ABSTRACT

The human right to a healthy environment is indispensable for leading a life with human dignity. It is a prerequisite for the realization of other human rights. The fact that the environment and human rights are intrinsically linked, and that environmental degradation leads to poverty and human indignity, is not a contested issue. Since 1994, after the Ksentini report on ‘human rights and the environment’,1 there has been an expectation in both the human-rights and the environmental legal communities that this link would be discussed at policy-making levels. In 2002, experts from around the world were invited to assess the link between human rights and the environment and to clarify the scope of this linkage.2 It was the first time that the two United Nations (UN) bodies – the then Office of the High Commissioner for Human Rights (OHCHR) and the UN Environment Programme (UNEP) – decided to combine their efforts to explore the link between human rights and the environment.

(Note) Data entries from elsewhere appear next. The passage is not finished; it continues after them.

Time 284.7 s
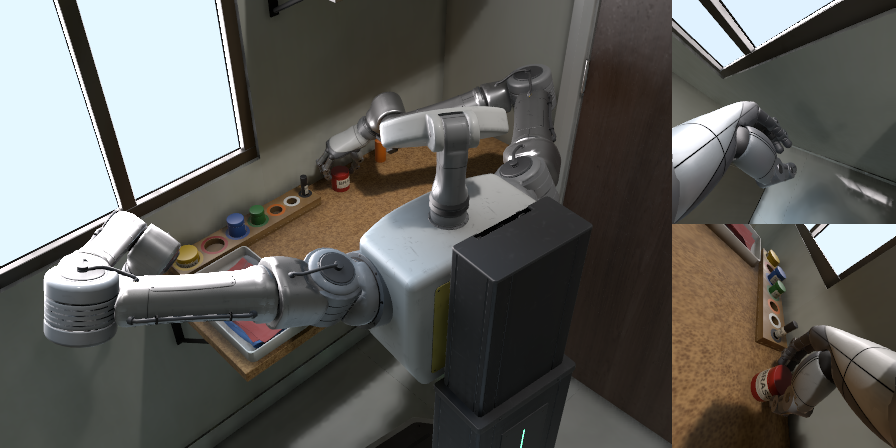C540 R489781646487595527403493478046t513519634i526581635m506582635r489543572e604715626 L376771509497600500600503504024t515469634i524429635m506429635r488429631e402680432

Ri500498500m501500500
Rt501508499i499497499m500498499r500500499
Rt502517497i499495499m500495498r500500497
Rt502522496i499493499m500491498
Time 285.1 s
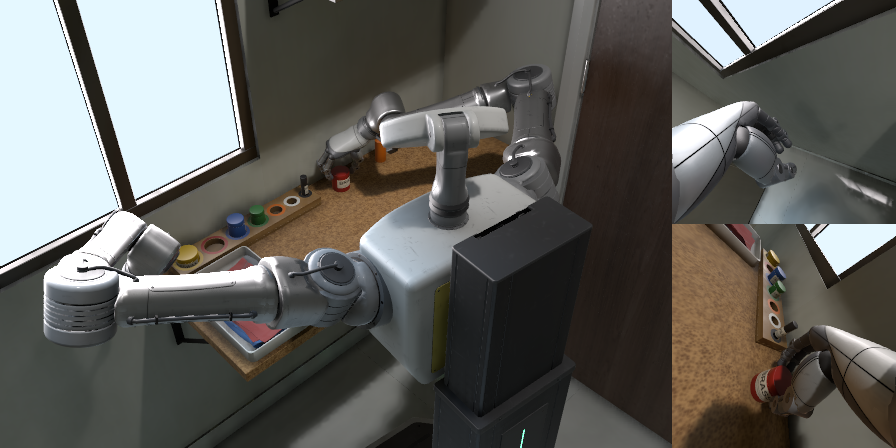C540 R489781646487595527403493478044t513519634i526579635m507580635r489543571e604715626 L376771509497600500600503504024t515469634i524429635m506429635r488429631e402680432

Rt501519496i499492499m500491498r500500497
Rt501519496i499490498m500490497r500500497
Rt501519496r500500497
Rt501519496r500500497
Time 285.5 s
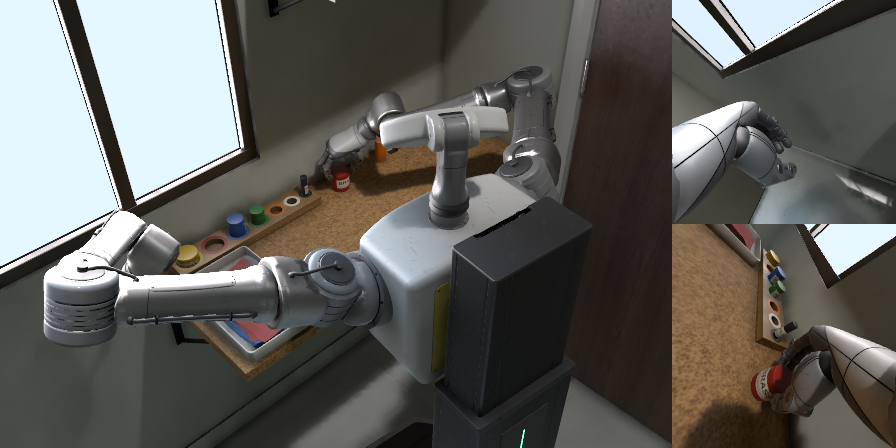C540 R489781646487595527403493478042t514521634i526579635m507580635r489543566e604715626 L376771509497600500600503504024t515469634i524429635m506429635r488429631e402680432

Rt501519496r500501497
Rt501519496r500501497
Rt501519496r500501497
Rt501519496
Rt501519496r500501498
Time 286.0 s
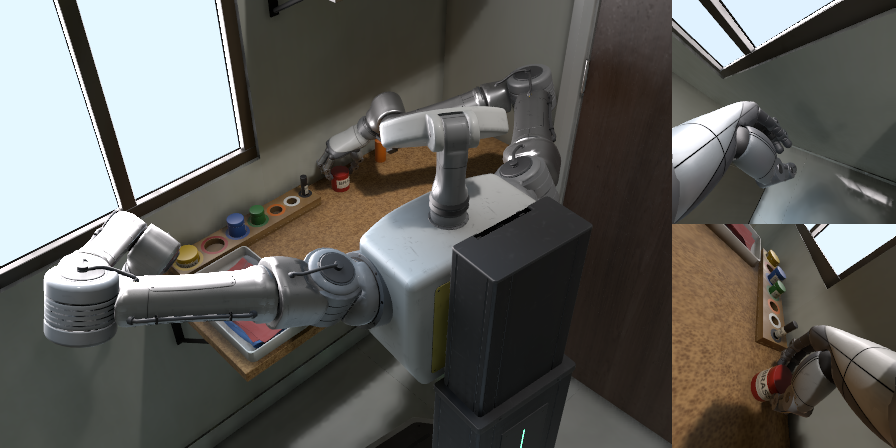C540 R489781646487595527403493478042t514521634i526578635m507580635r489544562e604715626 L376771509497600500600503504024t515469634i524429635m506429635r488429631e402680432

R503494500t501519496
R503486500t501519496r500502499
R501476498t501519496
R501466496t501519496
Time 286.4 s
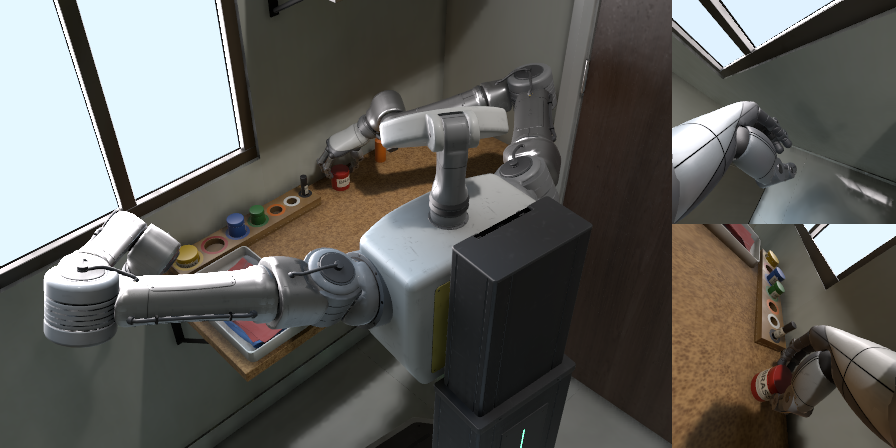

However, the meeting ended with the issuing of a very loosely worded statement.3 Similarly, only one sentence in the Johannesburg Declaration, adopted after the 2002 World Summit on Sustainable Development (WSSD), took account of the link between the environment and human rights.4 Before 2002, this link had been addressed in academic writings5

1 Final report on the Human Rights and the Environment for the Sub-Commission on Prevention of Discrimination and Protection of Minorities. E/CN.4/Sub.2/1994/9, 6 July 1994. The noted that environmental damage has direct effects on the enjoyment of a series of human rights, and human rights violations, in turn, may damage the environment; and the Rapporteur recommended that the human rights component of environmental rights immediately be incorporated into the work of various human rights bodies.